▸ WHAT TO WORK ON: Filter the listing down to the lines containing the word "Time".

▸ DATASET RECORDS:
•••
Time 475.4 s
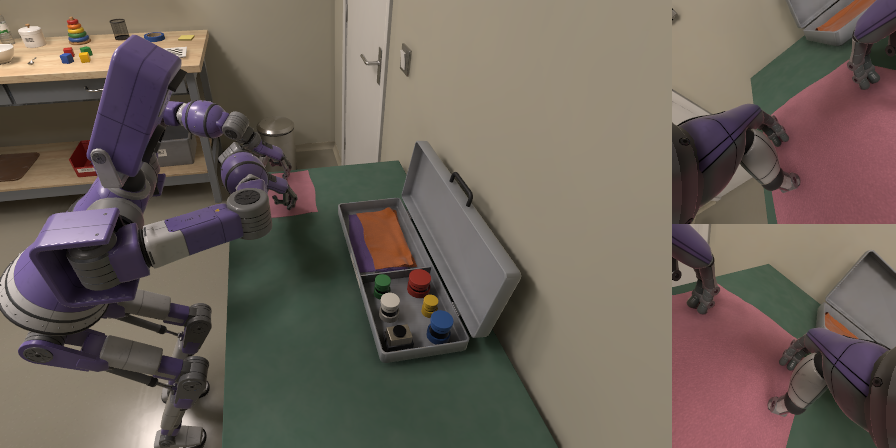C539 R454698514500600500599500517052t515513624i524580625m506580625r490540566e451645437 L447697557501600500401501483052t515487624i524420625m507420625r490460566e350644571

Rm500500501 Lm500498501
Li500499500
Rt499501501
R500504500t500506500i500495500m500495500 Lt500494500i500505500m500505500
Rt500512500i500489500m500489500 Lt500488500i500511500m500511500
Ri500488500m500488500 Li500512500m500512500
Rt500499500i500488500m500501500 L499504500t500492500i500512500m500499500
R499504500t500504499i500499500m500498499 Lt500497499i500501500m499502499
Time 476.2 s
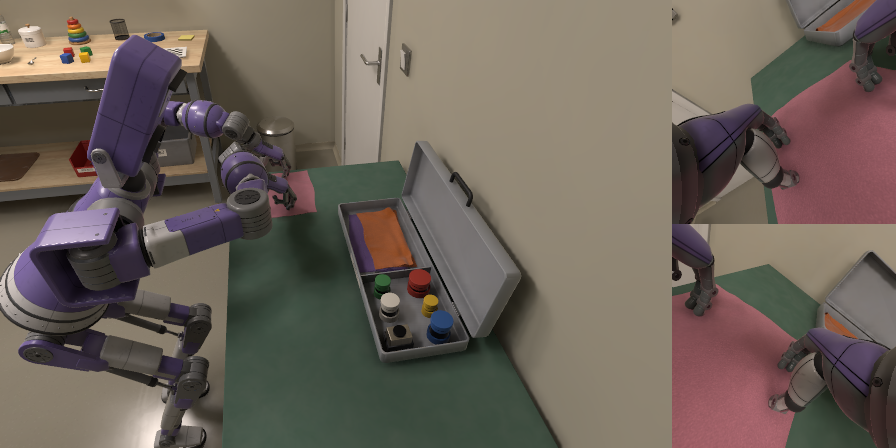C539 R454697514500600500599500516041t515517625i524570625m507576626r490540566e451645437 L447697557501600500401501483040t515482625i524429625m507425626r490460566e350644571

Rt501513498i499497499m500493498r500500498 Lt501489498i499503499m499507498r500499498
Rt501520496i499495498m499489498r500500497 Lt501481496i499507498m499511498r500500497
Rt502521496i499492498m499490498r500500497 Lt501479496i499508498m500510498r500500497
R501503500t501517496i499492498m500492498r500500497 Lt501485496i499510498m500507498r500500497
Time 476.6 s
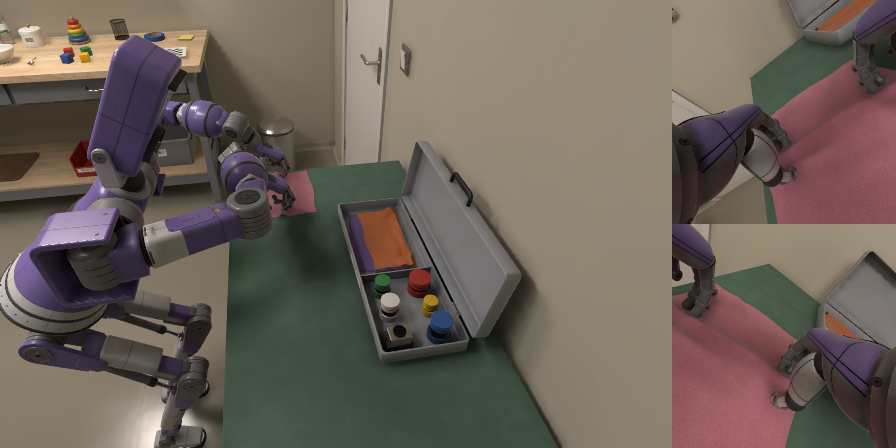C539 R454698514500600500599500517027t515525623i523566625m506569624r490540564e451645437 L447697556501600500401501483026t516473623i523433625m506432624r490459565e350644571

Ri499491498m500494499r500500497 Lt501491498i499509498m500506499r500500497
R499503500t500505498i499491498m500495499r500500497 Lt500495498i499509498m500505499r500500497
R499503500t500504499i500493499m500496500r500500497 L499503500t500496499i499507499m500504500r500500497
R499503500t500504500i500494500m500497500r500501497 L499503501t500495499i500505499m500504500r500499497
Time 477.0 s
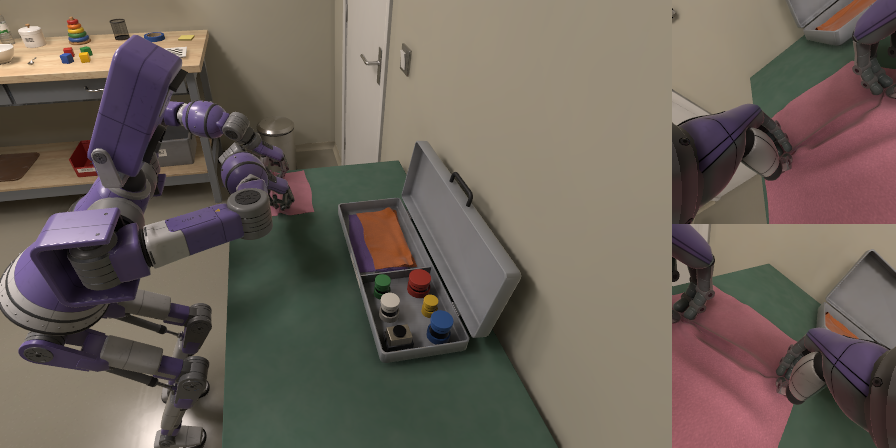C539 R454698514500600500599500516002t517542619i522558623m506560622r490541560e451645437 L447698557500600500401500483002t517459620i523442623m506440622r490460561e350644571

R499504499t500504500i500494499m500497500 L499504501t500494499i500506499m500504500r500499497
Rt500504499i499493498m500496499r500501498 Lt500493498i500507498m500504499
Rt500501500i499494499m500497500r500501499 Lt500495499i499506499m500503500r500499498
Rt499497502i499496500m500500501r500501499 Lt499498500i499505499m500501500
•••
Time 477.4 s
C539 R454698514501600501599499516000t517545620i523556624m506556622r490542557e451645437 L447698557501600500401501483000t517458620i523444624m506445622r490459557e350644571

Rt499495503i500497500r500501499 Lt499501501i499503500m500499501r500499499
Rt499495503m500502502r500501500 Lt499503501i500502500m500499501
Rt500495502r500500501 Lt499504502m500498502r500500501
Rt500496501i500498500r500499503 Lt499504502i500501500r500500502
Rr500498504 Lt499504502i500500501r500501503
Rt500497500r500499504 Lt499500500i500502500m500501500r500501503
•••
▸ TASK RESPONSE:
Time 475.4 s
Time 476.2 s
Time 476.6 s
Time 477.0 s
Time 477.4 s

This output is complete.